ルカの福音書4章

イエスはその公生涯の初めに悪魔の試みを受けた。私たちからすれば、このような試みは、まずありえない。しかし、他の者にはない力を持っておられることを自覚されるイエスにとっては、その力をどう用いるか、神のみこころを探り、そのみこころに従う時が必要だったのである。一般に40日間は、試験の期間をあらわす。つまり、イエスにとって、全知全能の神の力を持ちながらも、「すべての点で兄弟と同じにならねばならなかった」人間性を試され(ヘブル2:17,18、4:14-16)、その力を制限し、聖霊に導かれて、神のみこころに従っていく時であった。

悪魔の誘惑については、マタイと誘惑の順序が入れ替わっていて、その理由もよくわかっていないが、それらは神の子イエスの人間としての姿勢を語るものとなっている。つまり、第一にイエスに与えられた力は、神の使命遂行のために用いられなくてはならなかった(4:1-4)。また、イエスが得るべき権力と栄光は、全て神に帰せられるものである(5-8節)。さらに、イエスの使命は父なる神のみこころに服従し、仕えることにあった(9-12節)。イエスはこうして自分の使命を確認し、神の権威に服し、聖霊に満たされて、公生涯の第一歩を踏み出すのである。
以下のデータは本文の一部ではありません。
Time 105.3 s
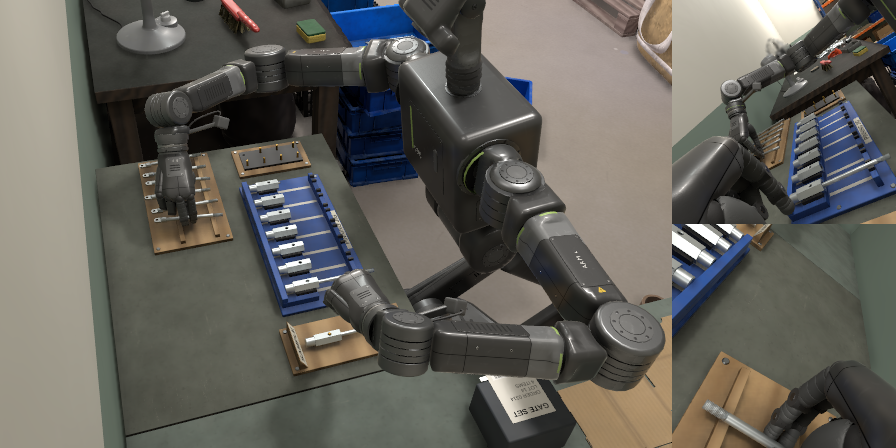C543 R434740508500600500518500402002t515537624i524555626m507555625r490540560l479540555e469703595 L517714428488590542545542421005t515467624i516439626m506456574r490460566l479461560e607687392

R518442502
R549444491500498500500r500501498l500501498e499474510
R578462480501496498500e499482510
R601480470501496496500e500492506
続いて、イエスのガリラヤ宣教が記録される。16節、会堂が複数形であるのは、イエスが宣教旅行をしたことを意味している。イエスの語る福音は、皆の評判を得、広まった。そしていつものとおり、安息日を守るユダヤ人の習慣に沿って、イエスは自分が育ったナザレの会堂を訪れるのである。イエスは、朗読のために起立している(16節)。神の言葉に対する尊敬のしるしとされる。そして、説教の時には座っている(20節)。私は明らかにここに説教は聖書朗読の翻訳に過ぎないという格付けがあると考える。礼拝で最も重要なのは説教にあらず、聖書朗読にあるというわけだ。確かにすべての良い説教は、聖書が語ることを正しく文脈化して伝えるものである。説教は聴衆を集めるものではなく、神の礼拝者を育てるものだからである。
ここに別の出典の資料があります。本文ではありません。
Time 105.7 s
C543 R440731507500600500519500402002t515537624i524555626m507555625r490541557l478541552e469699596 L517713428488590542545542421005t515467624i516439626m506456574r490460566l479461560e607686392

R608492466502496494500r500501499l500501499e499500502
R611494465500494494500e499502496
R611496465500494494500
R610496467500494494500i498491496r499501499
さてイエスはイザヤ書を朗読し、いよいよ主の使命が果たされる第一歩が踏み出されたことを伝えた。イエスの聖書解釈の特徴は、すべて旧約聖書を自分に当てはめて語ることである。これは、私たちの聖書解釈手法とは明らかに違う。私たちの場合は、むしろ、すべてイエスの聖書解釈を指示し、キリスト論的に語るパウロの聖書解釈に近い。ただし、厳密にはパウロの聖書解釈とも違う。使徒としてのパウロだけが許された解釈もあり、私たちはそれを超えることはできない。

ともあれルカは、荒野の試みの後、すぐにイエスのガリラヤ伝道を記録しているが、この二つの出来事の間には、すでに様々な出来事があった。ヨハネ、アンデレ、ペテロ、ピリポなどの弟子が起こされている。カナの婚礼の奇跡、第一回目の過ぎこしの祭りと宮清めの事件がある。またニコデモがイエスを訪問した出来事もある。なぜルカは、多くの省略をして足早にガリラヤ伝道の話へと急いだのか、と思うところであるが、それは、荒野の誘惑の話を、イエスの使命の確認の物語として位置づけ、その使命を明確にするエピソードをつなげたかったからなのかもしれない。
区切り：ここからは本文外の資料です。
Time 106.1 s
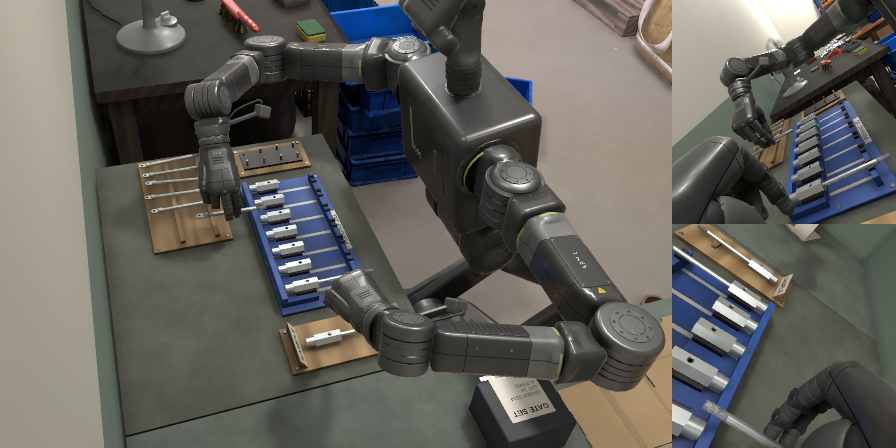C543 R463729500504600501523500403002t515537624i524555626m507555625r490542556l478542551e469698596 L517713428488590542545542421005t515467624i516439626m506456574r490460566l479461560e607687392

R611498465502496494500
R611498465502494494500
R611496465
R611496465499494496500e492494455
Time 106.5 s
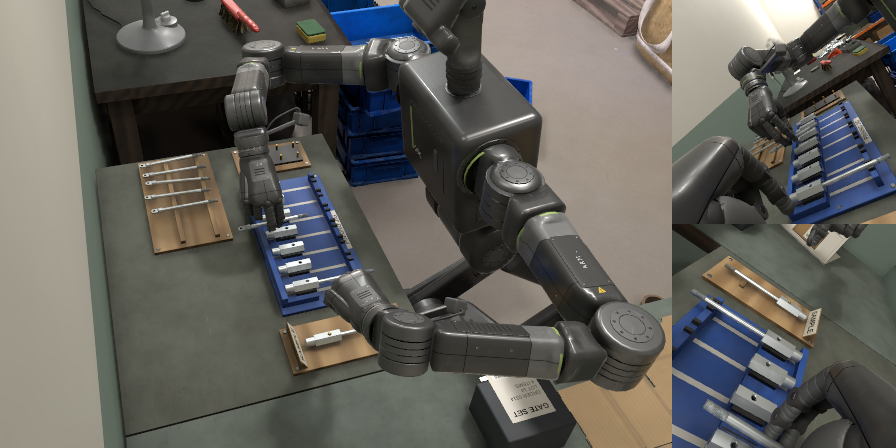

つまり、イエスが世に来られたのは「貧しい人々」「捕らわれの人」「盲人」「虐げられている人々」のためである。これまで社会では見捨てられていた人たちに、神の力と恵みをもたらすためであり、彼らには希望があることを教えるためである。しかしながら、ナザレの人々は、イエスが優れた人物であったことは認めたが、神の子として歓迎しようとはしなかった。「この人は、ヨセフの子ではないか」(22節)とイエスをどこまでもただの人として見るだけであった。イエスを好意的に見ても、イエスを神の子として受け止めるのでなければ、そこに救いは起こらない。イエスをまことに神の子として認め、信仰をもってイエスを受け止める者のみが、そのイエスのもたらす恵みに与るのである。

そういう意味で、31節からの悪霊のエピソードも、ナザレの人々とは対照的なイエスを神の子として認める悪魔の姿を描いている。イエスは、神の子であり、神の国の福音を宣べ伝えるばかりか、そのことばの真実さを神の力を持って証しした。イエスをどのような方として見て行くか。ナザレの人々のようにイエスを私たちと同じ地平線に立つ人間の延長として見ていくのか、それとも、人間として生きているイエスに「あらゆる権威と力」を有する神の子を見出していくのか、それは、私たちの人生に大きな違いをもたらすのである。